BMW has been using a fully variable mechanical valvetrain (Variomatic) for the inlet valves of its engines for some time now. This allows them to keep the butterfly valve throttle open fully open except in certain very unusual circumstances. Average savings over the NEDC are 7-10%. Other purely mechanical designs exist.

Valeo's claim of 20% may apply to a particular point in the engine map but it is unlikely their electro-magnetic valvetrain is substantially better or cheaper than those developed by Lotus and FEV for research testbeds. Such systems exhibit high electric power demand, in part because unlike cam-based drives they do not recuperate energy as the valves close again.

I believe part of Valeo's "up to 20%" claim takes into account cylinder deactivation.

BMW's mechanical Valvetronic setup is limited in response time and application (as BMW themselves have stated).

There are still Interference over-head cam engine designs. Look for the manufacturer's recommended timing belt maintenance schedule as that is a good indicator. If they list anywhere from 60,000 to 90,000 miles then it is likely to be interference design. More mileage and it is likely to be non-interference. Actual life of a timing belt will depend significantly on the severity of usage of the engine. Some people burn through a timing belt in less than 100,000 miles...others can get a timing belt to last 200,000 miles. I'd rather not take the chance and just change it close to the recommended schedule.

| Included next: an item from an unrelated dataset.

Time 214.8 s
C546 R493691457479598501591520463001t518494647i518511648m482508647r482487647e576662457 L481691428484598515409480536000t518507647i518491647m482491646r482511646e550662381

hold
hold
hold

Cam less IC engine designs have had most of the benefit taken up by variable valve timing and also cylinder deactivation.

Nice try but its no panacea, unfortunately.

Conversion to electric propulsion for the most part through PHEV technology, is the future for allowing all the world to have the lifestyle of the developed West. And that is what the undeveloped world is determined to get.

Only supercilious and ineffectual liberals will proclaim the need for the the "proletartiat masses" to walk, or ride 1800 mass transit technology, and get off the roads so their "betters" can have empty lanes for their speeding limos.

Just like "egalitarian" communist Russia had as a standard policy for the Party bosses.

Its also the only method that will cause the "global warming" phoney scares to be averted. A case where scaring the populace as a way to political power backfires on the anti-technology coacal cavites.

What sort of money would you put on the claim that global warming is phoney, Stan?  Do you have the courage of your convictions?

Well it's not exactly "new" technology, considering Formula 1 ditched camshafts years ago, albeit using pneumatic activation instead of electro magnetic. The real news here is the $400 cost. That's a LOT of money for a manufacturer to sink into an engine believe it or not, but it's cheap enough that it will get adoption at least in the high end cars first and hopefully continue to get cheaper over time.

As for the mention of BMW, that's still a conventional engine, conventional valvetrain, and in fact a conventional fixed camshaft. All BMW did was float the camshaft locator so it can move the camshaft up and down relative to the cylinder head instead of bolting it hard to the cylinder head like every other engine.

Lastly, on the topic of people spending $750 for a timing belt and water pump change on a $1000 car, don't laugh but I've known plenty of people who would buy a car for $500 then end up putting $2000 into it in maintenance over the following year. It happens!

Sid:

There are a lot of cars of 10-15 years origin which really worth spending of 2-3 grands to fix. But they cost more then 500$, check for example venerable Honda CRX, Acura Integra, or VW Corrado.

I love all the skeptics around here. Why would this claim be so unreal with the following being a fact?

2005 BMW 330i w/ continuously variable timing = 18/25

2006 BMW 330i w/ continuously variable timing & variable lift on INTAKE VALVES ONLY = 21/29

Both had automatics and no type of cylinder deactivation. Granted, the '06 had a 6-speed auto (vs. 5), but it was also 100lbs heavier.

BMW's Valvetronic is admittedly not as responsive as the camless setup, and was only applied to the intake valves. According to my calculations, the combined fuel economy was improved by OVER 20% in this situation.